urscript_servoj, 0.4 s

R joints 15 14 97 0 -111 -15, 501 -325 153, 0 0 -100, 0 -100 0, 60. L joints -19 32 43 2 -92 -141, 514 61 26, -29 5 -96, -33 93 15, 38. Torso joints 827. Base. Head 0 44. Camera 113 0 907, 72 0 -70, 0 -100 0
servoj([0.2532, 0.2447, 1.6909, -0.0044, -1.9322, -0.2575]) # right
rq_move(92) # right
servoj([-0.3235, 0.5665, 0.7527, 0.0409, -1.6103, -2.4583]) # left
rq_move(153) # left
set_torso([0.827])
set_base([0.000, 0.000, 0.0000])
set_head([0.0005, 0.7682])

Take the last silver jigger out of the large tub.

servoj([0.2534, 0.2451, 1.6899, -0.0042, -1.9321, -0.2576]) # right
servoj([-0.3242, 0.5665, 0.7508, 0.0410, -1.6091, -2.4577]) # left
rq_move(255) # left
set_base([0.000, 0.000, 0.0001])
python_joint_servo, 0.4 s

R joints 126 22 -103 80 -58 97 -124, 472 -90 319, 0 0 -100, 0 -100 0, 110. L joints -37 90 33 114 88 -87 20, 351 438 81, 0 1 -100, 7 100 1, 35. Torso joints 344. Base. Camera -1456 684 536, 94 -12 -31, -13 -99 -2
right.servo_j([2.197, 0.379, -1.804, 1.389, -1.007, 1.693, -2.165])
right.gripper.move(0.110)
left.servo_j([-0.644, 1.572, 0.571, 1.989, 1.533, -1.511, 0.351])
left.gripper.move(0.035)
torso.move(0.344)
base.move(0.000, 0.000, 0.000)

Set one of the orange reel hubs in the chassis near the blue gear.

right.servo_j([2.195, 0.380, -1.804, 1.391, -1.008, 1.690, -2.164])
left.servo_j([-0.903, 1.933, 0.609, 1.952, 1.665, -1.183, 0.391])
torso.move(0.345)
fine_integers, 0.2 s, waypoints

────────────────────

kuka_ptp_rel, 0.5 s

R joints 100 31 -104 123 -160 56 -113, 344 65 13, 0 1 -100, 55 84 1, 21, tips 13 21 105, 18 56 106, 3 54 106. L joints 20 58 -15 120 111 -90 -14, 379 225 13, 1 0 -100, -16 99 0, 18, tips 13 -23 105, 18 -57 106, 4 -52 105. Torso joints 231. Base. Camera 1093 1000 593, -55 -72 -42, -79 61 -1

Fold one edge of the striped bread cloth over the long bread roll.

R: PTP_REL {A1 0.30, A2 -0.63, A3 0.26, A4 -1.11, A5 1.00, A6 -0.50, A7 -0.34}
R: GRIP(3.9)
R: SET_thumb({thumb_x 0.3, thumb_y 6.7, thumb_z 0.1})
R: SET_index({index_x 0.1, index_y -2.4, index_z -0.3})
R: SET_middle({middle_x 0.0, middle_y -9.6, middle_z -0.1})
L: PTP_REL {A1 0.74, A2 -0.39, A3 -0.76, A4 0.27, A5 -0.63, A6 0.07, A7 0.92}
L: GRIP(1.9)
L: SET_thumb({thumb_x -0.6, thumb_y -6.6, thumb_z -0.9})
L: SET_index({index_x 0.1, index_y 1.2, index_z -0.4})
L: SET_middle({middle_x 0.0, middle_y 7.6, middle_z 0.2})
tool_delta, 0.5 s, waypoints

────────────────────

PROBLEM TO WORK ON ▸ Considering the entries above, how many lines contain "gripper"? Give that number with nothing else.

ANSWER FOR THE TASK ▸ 2